IT appears that Boris Johnson is going to get a taste of what American power really means. A delegation of influential US congress representatives is due to arrive in London within days, signalling real anger in the White House at the Tory Party as it threatens to tear up the Brexit treaty Johnson negotiated with the EU and thereby endanger the Northern Ireland peace process.
Are we looking at another Suez Crisis moment? In 1956, Britain invaded Egypt after the Cairo government nationalised the Suez Canal. America was outraged and threatened dire consequences for Britain’s economy. The UK buckled, and withdrew humiliated. The moment is seen to mark the definitive ‘end of Empire’ and a shift by the UK to an effective vassal state of Washington.
American has one ultimate sanction against the UK: a trade deal. If the Johnson government – desperate to show that Brexit can work – crosses America over Ireland, then any hopes of trade deals could vanish in a moment. Barack Obama already said while in office that London would find itself “at the back of the queue” when it came to a post-Brexit trade deal.
One of the congressmen coming to Britain is Richie Neal, chair of the powerful Ways and Means Committee, which has huge influence over any future trade deals. He’s said that although a deal is “desirable”, it won’t happen if there’s “any jeopardy” to the Good Friday Agreement.
Britons may not like to admit it, but that post-Suez subservience to America continues. There is no ‘special relationship’ in Washington’s eyes – that’s a figment of British imaginations.
President Joe Biden is emotionally tied to Ireland. Many diplomats will privately tell you that if there’s one real ‘special relationship’ that Washington has then it’s with Dublin.
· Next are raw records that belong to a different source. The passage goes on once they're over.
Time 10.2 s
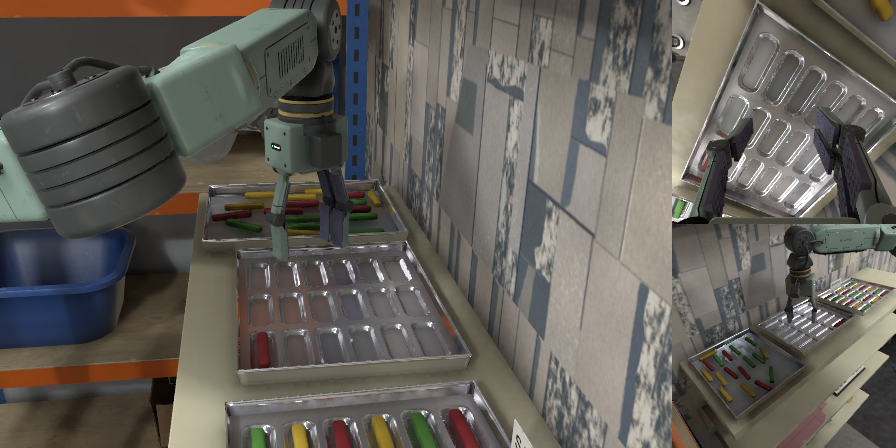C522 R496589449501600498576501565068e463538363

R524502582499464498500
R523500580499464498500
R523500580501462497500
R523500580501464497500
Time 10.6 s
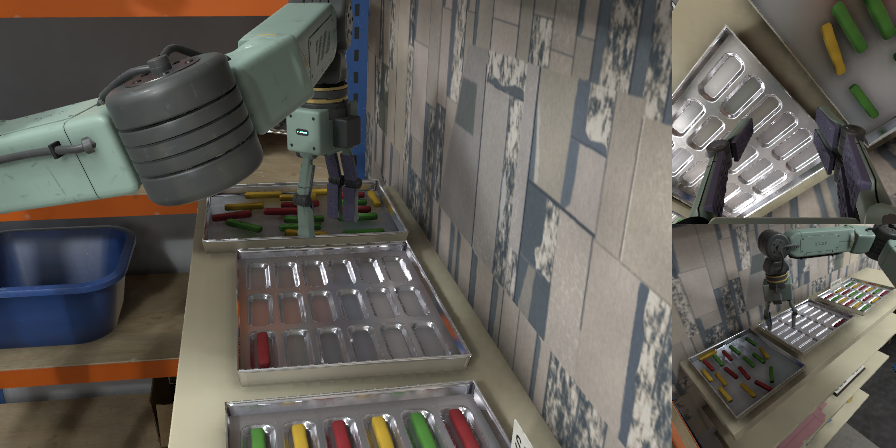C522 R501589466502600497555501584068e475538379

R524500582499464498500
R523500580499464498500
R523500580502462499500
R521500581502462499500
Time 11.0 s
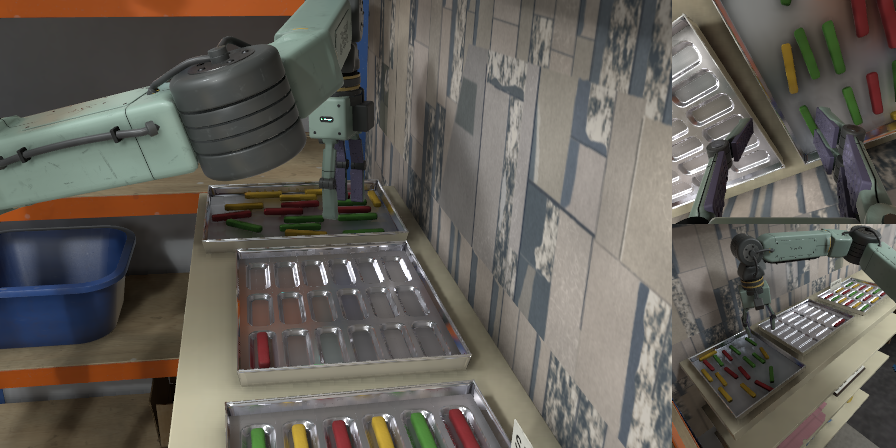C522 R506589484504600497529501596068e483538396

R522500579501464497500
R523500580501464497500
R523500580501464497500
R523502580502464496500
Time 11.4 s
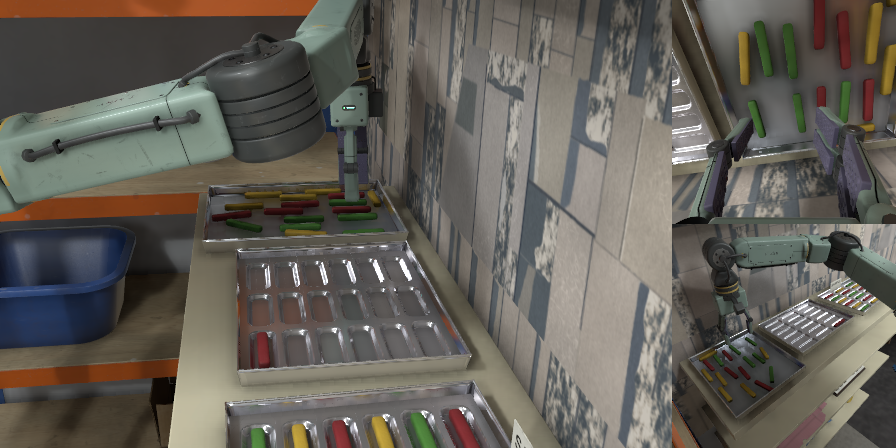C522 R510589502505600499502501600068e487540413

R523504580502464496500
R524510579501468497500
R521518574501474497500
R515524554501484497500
Successive American presidents – particularly Bill Clinton – put peace in Northern Ireland just as high on their agenda as peace in the Middle East.
Antony Blinken, the US secretary of state, says that America now plans to appoint its own envoy to Northern Ireland.
Johnson’s former Brexit minister, Lord Frost – once dubbed a ‘useful idiot’ – just played perhaps the most stupid hand in international diplomatic poker when he threatened America, telling Biden not to give Britain “lectures” after the US state department urged London to continue talks with Europe.
Frost claimed Biden doesn’t understand the “niceties” of Northern Ireland, adding: “It’s our country that faced the Troubles. We don’t need lectures from others about the peace process and the Good Friday Agreement.”
The EU isn’t going to budge on the treaty – meaning Johnson’s bluff will be called. If he does act to shred the treaty, then he kills a trade deal with America. It’s a humiliating lose-lose whichever way he turns.
Johnson would trash the UK’s reputation on the world’s stage if he reneges on the Brexit treaty. Former cabinet minister Andrew Mitchell has said: “It’s not a good look for a leading member of the international community, and one of the permanent five members of the UN, to sign a treaty and then unilaterally disavow it.”
What makes Johnson’s threat to undermine the rule of law even more astonishing is that just this week he offered written security assurances to Sweden and Finland, as the pair prepare to join Nato. If he can shred a promise to Europe, then why not this promise too?
But Johnson seems to have no coherent foreign policy. Destroying the Brexit treaty amid war in Ukraine would undermine Britain’s relations with Europe at a time when unity is needed to deal with Putin. Johnson simply wounds Britain whatever he does.